There was still a dim possibility that Epistolary Melmoch’s appeal had reached out across the stars to a brother-Chapter. The Scourge rested his gauntlet on the angular edges of his gladius pommel. He had not entirely given up on the slim possibility that their kin could arrive to turn the tide. He hadn’t burdened his Fifth Company brothers with such damning hope, though suspected it already beat in the hearts of each and every one. Regardless of such mortal folly, the howling tsunami of hate surging across the burial grounds at them was theirs alone.
The dread expectation was palpable. With his enhanced hearing the Scourge could hear the creak of Certusian fingers against triggers, the rapid beating of hearts in serf-manned gun emplacements, and the deep and determined breathing of Excoriators in their battle-helms. Then he saw it. The first offerings of the darkness. Chaos martyrs. The Cholercaust meat shield. Bodies moved through the necroplex, racing towards Obsequa City, the battlement perimeter and certain death.

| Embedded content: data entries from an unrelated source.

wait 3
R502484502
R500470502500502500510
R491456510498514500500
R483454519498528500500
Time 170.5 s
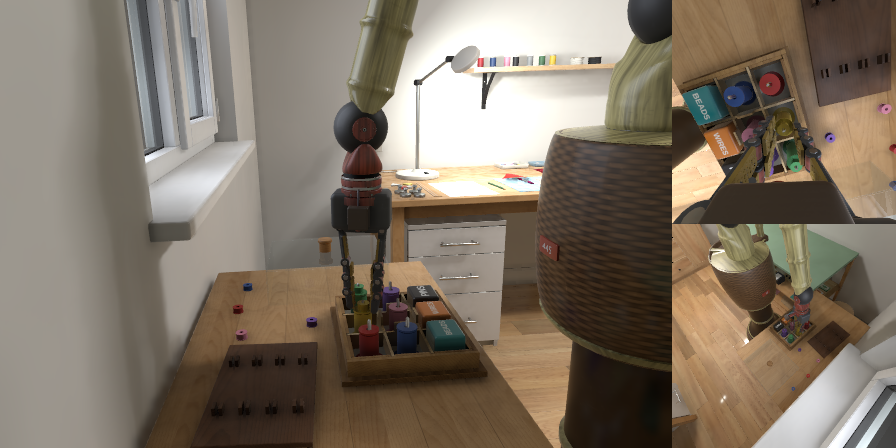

The Scourge swore. He recognised them immediately. Blood-crazed cemetery worlders. Victims of the gall-fever that had swept the planet in the wake of the Keeler Comet. Husbands, mothers, children. Certusians all. Drawn to Obsequa City like a plague of moths irresistibly summoned to a flame. Kersh felt their urge to kill across the graves. He felt the Charnel Guard and surviving members of the hastily created Certusian militia tighten at the sight of their kindred: neighbours, friends, family. He felt the bile rising within him, his hatred for the servants of darkness and their barbarous tactics. Over the vox-channel, the corpus-captain heard similar confirmations from along the line. The Thunderhawk Impunitas, circling high above the city, also reported incoming targets. Peering up into the sky, the corpus-captain watched the stars blink. He got the impression of an ungainly daemon-flock, thunderbolting above them on leathery wings.